In my previous blog post, I described the production of two interviews; with Sir David Omand and Francis Clarke.
I’ve now reached a point where all interview footage, flat and 360º, have been imported in Final Cut Pro X ready for editing. With other commitments, I haven’t spent as much time editing these as I’d originally hoped, however I have reviewed all the footage collected and started to note time-codes of interest.
Interview from last week, talking about privacy rights in the age of state surveillance with Francis Clarke of Open Rights Group • #interview #journalist #camera #privacyrights #campaigngroups #statesurveillance #privacysecurity #investigatorypowersact #camera #canon #hfg25 #deadcat #rodemic #thetas #360camera #openrightsgroup #Birmingham #bw #blackandwhitephoto
While I haven’t worked on the coded side of my project this week, I have spent time thinking about the overall presentation of the project. To make the most of the three, or four, different formats I’m using, I am going to need to tailor the video to each of them – in both content and presentation.
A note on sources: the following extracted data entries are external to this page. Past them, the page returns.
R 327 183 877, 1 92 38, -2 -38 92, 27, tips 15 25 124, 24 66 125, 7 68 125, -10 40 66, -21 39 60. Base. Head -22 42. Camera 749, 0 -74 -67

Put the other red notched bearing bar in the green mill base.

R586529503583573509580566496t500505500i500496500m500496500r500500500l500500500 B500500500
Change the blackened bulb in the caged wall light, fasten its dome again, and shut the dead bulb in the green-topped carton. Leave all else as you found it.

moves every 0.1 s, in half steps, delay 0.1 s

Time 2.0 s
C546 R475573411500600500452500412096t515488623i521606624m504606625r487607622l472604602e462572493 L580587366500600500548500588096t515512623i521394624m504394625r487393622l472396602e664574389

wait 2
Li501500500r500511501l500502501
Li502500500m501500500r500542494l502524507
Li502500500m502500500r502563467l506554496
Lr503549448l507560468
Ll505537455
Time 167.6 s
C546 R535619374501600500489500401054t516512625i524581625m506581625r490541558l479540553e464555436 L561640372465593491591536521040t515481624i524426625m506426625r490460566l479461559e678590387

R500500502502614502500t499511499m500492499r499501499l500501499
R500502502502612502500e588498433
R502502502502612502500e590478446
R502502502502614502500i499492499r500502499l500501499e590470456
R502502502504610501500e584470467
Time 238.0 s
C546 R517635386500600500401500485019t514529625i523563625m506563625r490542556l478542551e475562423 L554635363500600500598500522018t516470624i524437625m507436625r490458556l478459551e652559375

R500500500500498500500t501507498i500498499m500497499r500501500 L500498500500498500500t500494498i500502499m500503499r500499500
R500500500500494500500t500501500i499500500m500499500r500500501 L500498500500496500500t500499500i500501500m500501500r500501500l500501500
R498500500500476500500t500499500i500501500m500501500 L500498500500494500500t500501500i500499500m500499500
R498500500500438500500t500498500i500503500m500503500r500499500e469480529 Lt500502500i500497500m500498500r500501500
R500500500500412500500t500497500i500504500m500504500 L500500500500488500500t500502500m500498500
This is something I picked up on at the very start of the episode of Click I wrote about in an earlier blog post where Spencer Kelly offers a guide on ‘how to view this video’ for the viewer, giving instruction on rotating a mobile device or using ‘click and drag’ controls on a computer.
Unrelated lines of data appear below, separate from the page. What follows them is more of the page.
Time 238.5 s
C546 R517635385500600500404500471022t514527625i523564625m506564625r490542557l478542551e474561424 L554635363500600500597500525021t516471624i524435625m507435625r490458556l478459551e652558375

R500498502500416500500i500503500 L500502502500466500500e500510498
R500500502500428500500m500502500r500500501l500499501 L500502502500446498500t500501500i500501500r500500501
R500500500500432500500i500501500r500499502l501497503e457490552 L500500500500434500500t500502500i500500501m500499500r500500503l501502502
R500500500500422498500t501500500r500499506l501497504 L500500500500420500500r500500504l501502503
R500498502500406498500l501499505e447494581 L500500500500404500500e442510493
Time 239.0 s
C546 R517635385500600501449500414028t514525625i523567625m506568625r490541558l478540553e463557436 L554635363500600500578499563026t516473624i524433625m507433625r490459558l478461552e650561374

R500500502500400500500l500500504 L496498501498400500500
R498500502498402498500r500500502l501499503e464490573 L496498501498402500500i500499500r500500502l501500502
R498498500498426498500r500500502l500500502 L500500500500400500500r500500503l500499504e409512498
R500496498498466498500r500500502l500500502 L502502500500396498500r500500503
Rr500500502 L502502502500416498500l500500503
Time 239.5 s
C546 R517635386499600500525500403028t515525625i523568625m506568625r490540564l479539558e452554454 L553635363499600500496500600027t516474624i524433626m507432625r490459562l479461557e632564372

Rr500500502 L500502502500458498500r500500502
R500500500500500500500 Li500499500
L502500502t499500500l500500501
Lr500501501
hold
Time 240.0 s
Thinking about the format I am working on in CodePen, it may not be immediately obvious that the viewer can see additional content. This prompted the idea, similar to what Spencer Kelly did, where by I give an explanation into what the buttons below the main video player do. Including this introduction into the video would make no sense to anybody watching on Thinglink, in virtual reality, or a flat video without interactivity – and vice-versa. Already, I have established a need for four alternate introductions.
In order to have four alternate introductions, I would need to film and produce four individual intro pieces, with different language and style that is appropriate for the platform it’s being used for. This in turn means the video will be exported four times.
Due to the disappointing results of the 360º camera, I have been hesitant about producing the fourth video for virtual reality. The hesitation is the quality, and positioning, but my inclination to continue with it is based on the need for experimentation and a product to analyse – rather than basing my research on a format that was only half explored. If I was to continue, however, this would mean spending a significant amount of time preparing content, filming, and producing graphics, so that it can be viewed comfortably in 360º.
With all this in mind, I have referred back to the shooting script to make sure I make the most of the different elements I am hoping to use. Where a typical shooting script would consist of script, video, audio, and duration, I have instead needed to separate my script into four different versions, for each format. The interactive formats now include a column for interactivity, with details of what element will appear and for how long.
One of the difficulties here is that I am still yet to create a working ‘show/hide’ function on my own coded version where the buttons appear at a set video playback time. I am taking a small gamble by continuing with the script, and interactive plan, that links to a video with a level of interactivity I have not yet produced. If I do not succeed with producing the code as it needs to be, I may have to go back and re-film an introduction sequence, or any voiceovers, in order to give the correct context. This is a risk I am willing to take, as once I have edited the interview clips, I can not continue without this content.
As for the 360º video, there would not be the same type of interaction: Thinglink offer the interactivity I am already using as a feature on 360º video for premium users on a higher plan to what I am already a member of. Without subscribing to the extended features, I am limited to just the video on its own without buttons. In a test 360º video I have found that on-screen graphics, and the overall presentation, will need some additional attention to what I’m used to with flat video, and so I have begun scripting other content to reflect this. What was interesting in Click, was how Spencer Kelly walked around the camera, emphasising the 360º format. This is something I may explore in the introduction of the fourth format, and any PTC filmed specifically for it.
In the meantime, I will continue to pursue further interviews and will begin to arrange studio bookings to film over the next few days.